Respiratory Muscle Training in Patients Undergoing Lung Cancer Surgery (NCT07499986) | Clinical Trial Compass
Not Yet RecruitingNot Applicable
Respiratory Muscle Training in Patients Undergoing Lung Cancer Surgery
Turkey (Türkiye)70 participantsStarted 2026-12-30
Plain-language summary
This randomized, controlled, double-blind clinical trial aims to investigate the effectiveness of preoperative inspiratory muscle training (IMT) and expiratory muscle training (EMT) in patients scheduled for lung cancer surgery. Respiratory muscle dysfunction contributes to postoperative pulmonary complications (PPCs), prolonged hospitalization, and reduced functional recovery. Although IMT has been evaluated in several studies, the evidence is limited and heterogeneous, and the effectiveness of EMT in this population has never been studied.
This study will compare conventional preoperative physiotherapy alone with physiotherapy combined with IMT or EMT to determine their impact on postoperative clinical outcomes, respiratory muscle function, and exercise capacity.
Who can participate
Age range
18 Years – 70 Years
Sex
ALL
See this in plain English?
AI-rewrites the medical criteria so a patient or caregiver can understand them. Always confirm with the trial site.
Inclusion Criteria:
* Diagnosis of lung cancer staged IA to IIIB based on clinical staging
* Planned to undergo surgery via thoracotomy or videothoracoscopy (VATS)
* Having a smartphone and being capable of performing video call
Exclusion Criteria:
* Presence of a cardiac disease that affects quality of life (ASA II or better is required)
* Presence of severe cognitive problems or psychiatric disorders
* Presence of physical limitations (e.g., visual or hearing impairment, orthopedic problems)
* If the lung cancer diagnosis is not confirmed after frozen section or wedge resection, the patient will be removed from the study
Questions worth asking your doctor
Bring these to your next appointment.

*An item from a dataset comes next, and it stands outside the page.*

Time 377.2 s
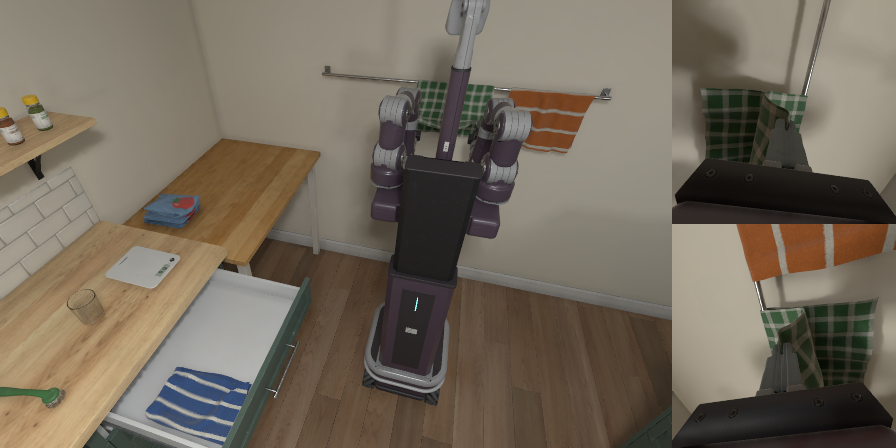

They're a starting point for a shared conversation — not a sign you qualify or a recommendation to enrol.
1Based on my diagnosis and history, is this trial worth exploring for me — or is there a standard treatment we should try first?
2What does this trial's phase tell us about how much is already known about its safety and benefit?
3What would taking part actually involve for me — visits, tests, time, and travel?
4What are the known and possible risks or side effects I should weigh, and how would they be monitored?
5If this trial isn't the right fit, what other options or trials would you suggest I look into?
Generated to help you prepare — always confirm anything about your own eligibility and care with the study team and your doctor.
Questions for the trial coordinator
The trial coordinator is the person who runs the study day to day. These cover the practical side — logistics, costs, and what taking part would actually mean for your life. The study team confirms whether you meet the criteria; these are questions to ask, not a sign you qualify.
1What does taking part actually involve week to week — how many visits, where, and how long does each one take?
2What costs are covered by the study, and what might I have to pay for myself, including travel, parking, or time off work?
3What happens during screening, and what happens if the study team confirms I don't meet the criteria after those tests?
4Who pays for the scans, blood work, and other tests the trial requires — the study, my insurance, or me?
5How will being in the trial affect my regular care, and will my own doctor stay informed and involved?
6Can I leave the trial at any point if I change my mind, and what would happen to my care if I do?
A starting point for the conversation — always confirm anything about your own eligibility, costs, and care with the study team and your doctor.